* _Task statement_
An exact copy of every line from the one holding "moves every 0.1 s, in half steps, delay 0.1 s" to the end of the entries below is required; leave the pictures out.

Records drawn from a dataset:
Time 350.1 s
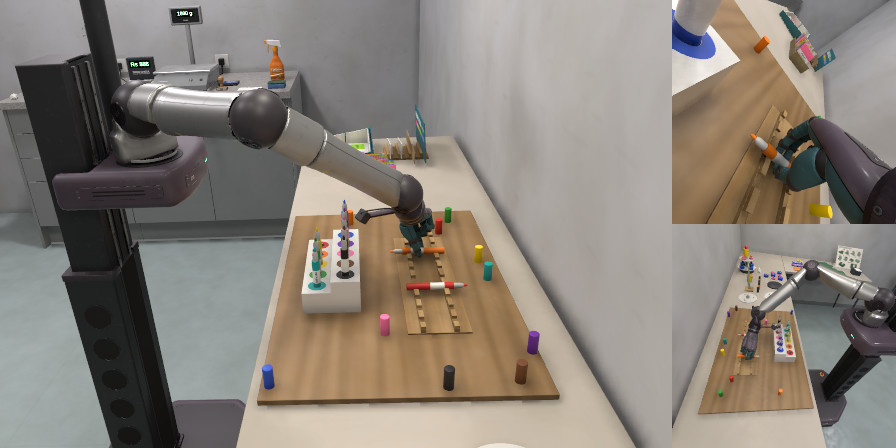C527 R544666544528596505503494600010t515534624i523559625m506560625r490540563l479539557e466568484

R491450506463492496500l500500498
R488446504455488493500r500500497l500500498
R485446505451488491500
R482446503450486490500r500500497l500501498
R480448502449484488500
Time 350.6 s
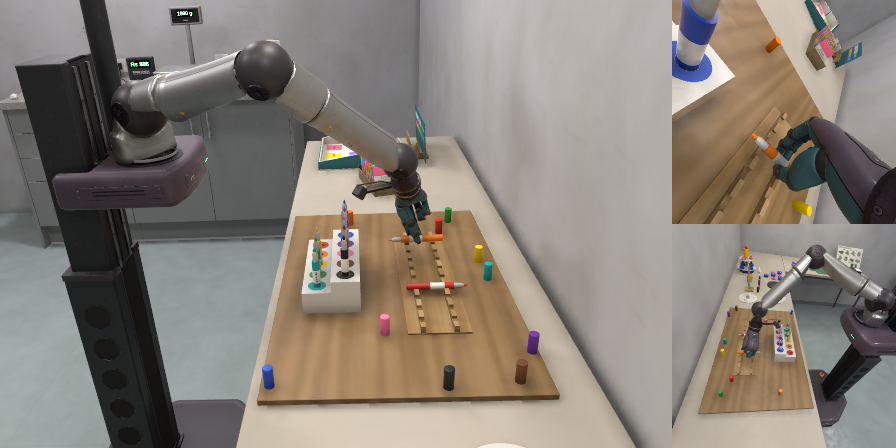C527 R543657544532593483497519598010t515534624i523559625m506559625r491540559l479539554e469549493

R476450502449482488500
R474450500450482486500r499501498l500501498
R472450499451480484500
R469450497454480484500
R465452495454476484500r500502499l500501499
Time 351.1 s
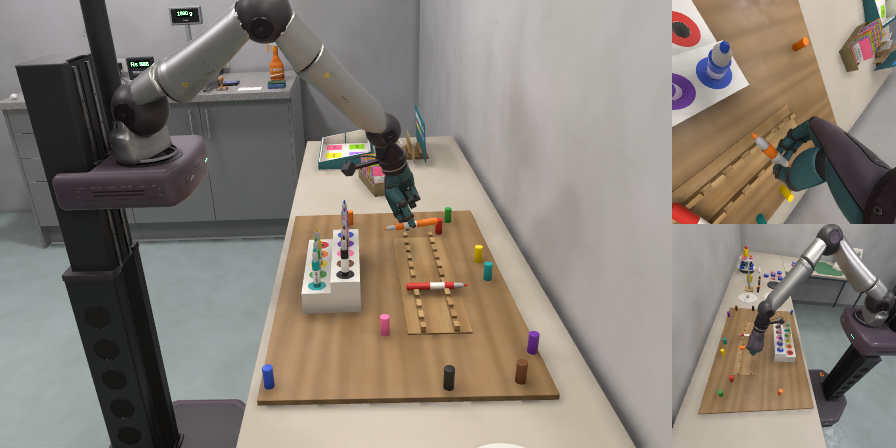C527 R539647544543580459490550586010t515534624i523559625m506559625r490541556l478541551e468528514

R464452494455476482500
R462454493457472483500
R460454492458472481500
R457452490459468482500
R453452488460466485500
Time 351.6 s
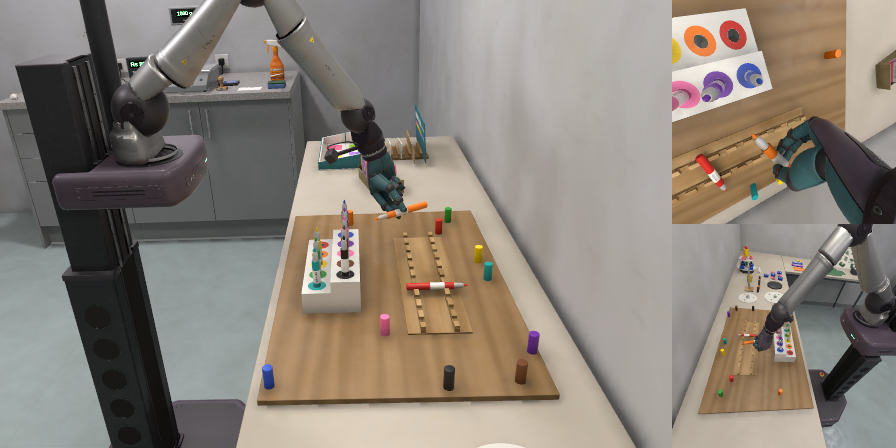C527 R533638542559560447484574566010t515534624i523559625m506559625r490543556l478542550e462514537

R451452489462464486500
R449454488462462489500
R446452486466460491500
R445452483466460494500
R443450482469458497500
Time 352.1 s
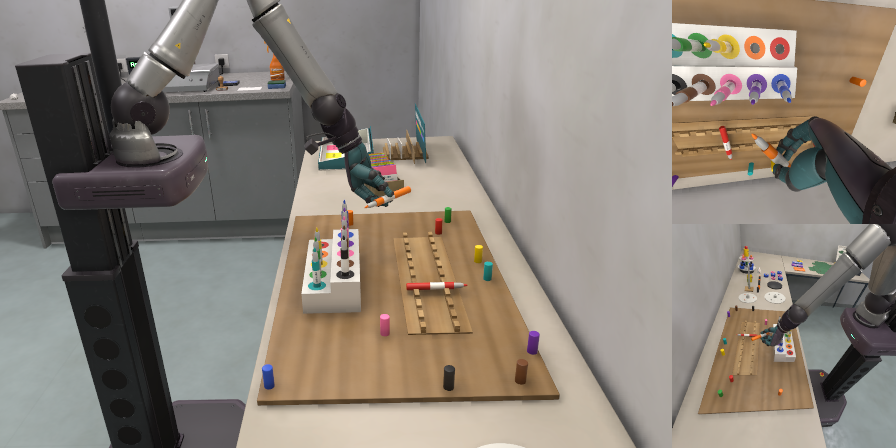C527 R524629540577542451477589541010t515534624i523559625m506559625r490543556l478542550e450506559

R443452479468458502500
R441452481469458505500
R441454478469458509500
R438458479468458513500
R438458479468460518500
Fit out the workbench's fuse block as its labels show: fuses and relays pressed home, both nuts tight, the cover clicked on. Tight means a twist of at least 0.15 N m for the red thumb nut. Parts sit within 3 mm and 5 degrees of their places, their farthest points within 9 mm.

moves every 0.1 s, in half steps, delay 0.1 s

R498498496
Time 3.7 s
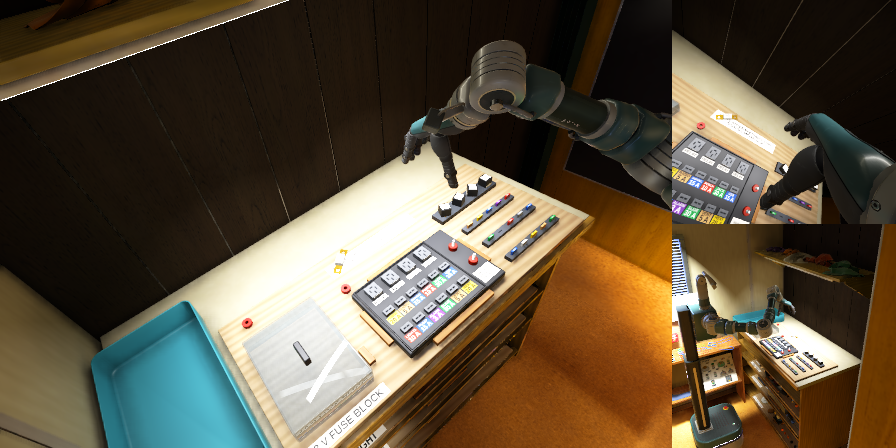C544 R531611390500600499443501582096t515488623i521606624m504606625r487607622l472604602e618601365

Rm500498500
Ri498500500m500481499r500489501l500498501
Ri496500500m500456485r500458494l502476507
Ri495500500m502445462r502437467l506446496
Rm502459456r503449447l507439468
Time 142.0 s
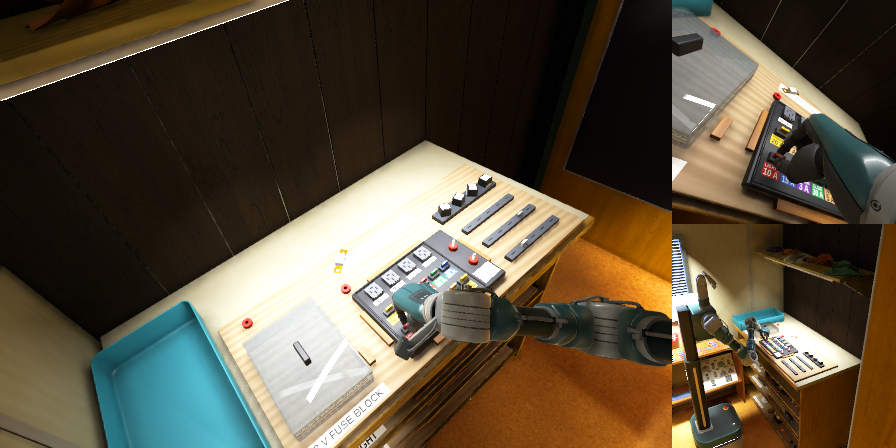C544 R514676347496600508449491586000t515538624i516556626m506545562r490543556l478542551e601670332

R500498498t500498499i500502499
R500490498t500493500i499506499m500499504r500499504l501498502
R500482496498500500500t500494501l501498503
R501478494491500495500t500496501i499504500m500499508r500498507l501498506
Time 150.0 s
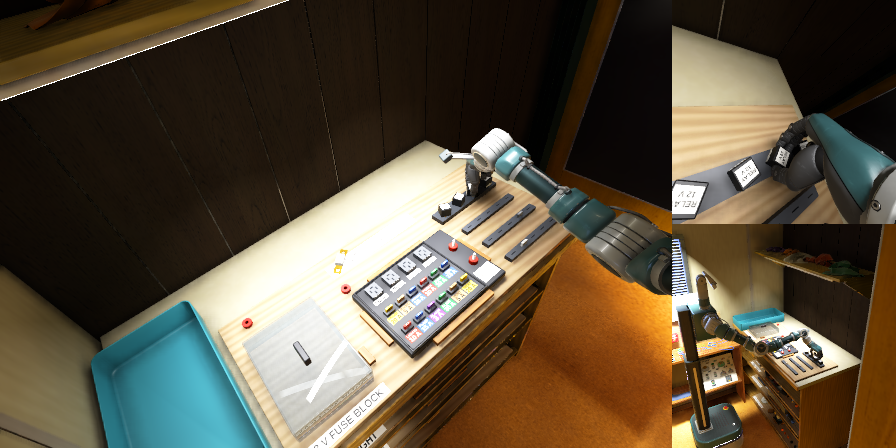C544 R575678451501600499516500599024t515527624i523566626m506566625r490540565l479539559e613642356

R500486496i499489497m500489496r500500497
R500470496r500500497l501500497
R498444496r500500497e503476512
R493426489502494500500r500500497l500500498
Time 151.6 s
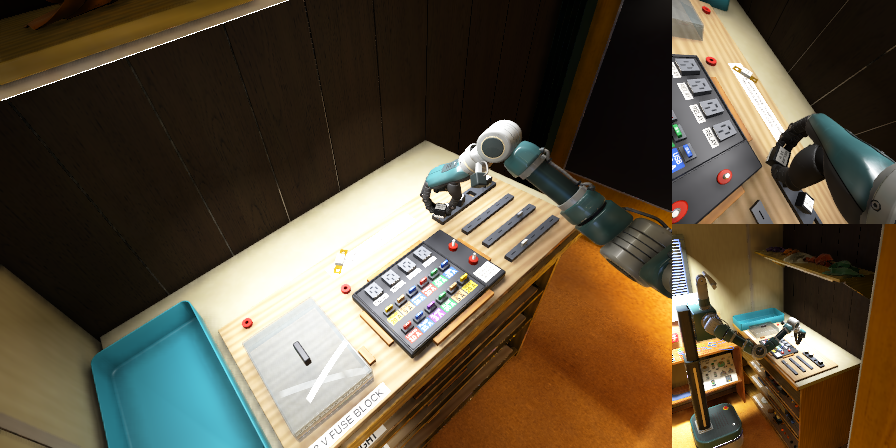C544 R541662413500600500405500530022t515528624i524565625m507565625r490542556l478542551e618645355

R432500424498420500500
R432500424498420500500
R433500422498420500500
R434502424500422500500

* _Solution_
moves every 0.1 s, in half steps, delay 0.1 s

R498498496
Time 3.7 s
C544 R531611390500600499443501582096t515488623i521606624m504606625r487607622l472604602e618601365

Rm500498500
Ri498500500m500481499r500489501l500498501
Ri496500500m500456485r500458494l502476507
Ri495500500m502445462r502437467l506446496
Rm502459456r503449447l507439468
Time 142.0 s
C544 R514676347496600508449491586000t515538624i516556626m506545562r490543556l478542551e601670332

R500498498t500498499i500502499
R500490498t500493500i499506499m500499504r500499504l501498502
R500482496498500500500t500494501l501498503
R501478494491500495500t500496501i499504500m500499508r500498507l501498506
Time 150.0 s
C544 R575678451501600499516500599024t515527624i523566626m506566625r490540565l479539559e613642356

R500486496i499489497m500489496r500500497
R500470496r500500497l501500497
R498444496r500500497e503476512
R493426489502494500500r500500497l500500498
Time 151.6 s
C544 R541662413500600500405500530022t515528624i524565625m507565625r490542556l478542551e618645355

R432500424498420500500
R432500424498420500500
R433500422498420500500
R434502424500422500500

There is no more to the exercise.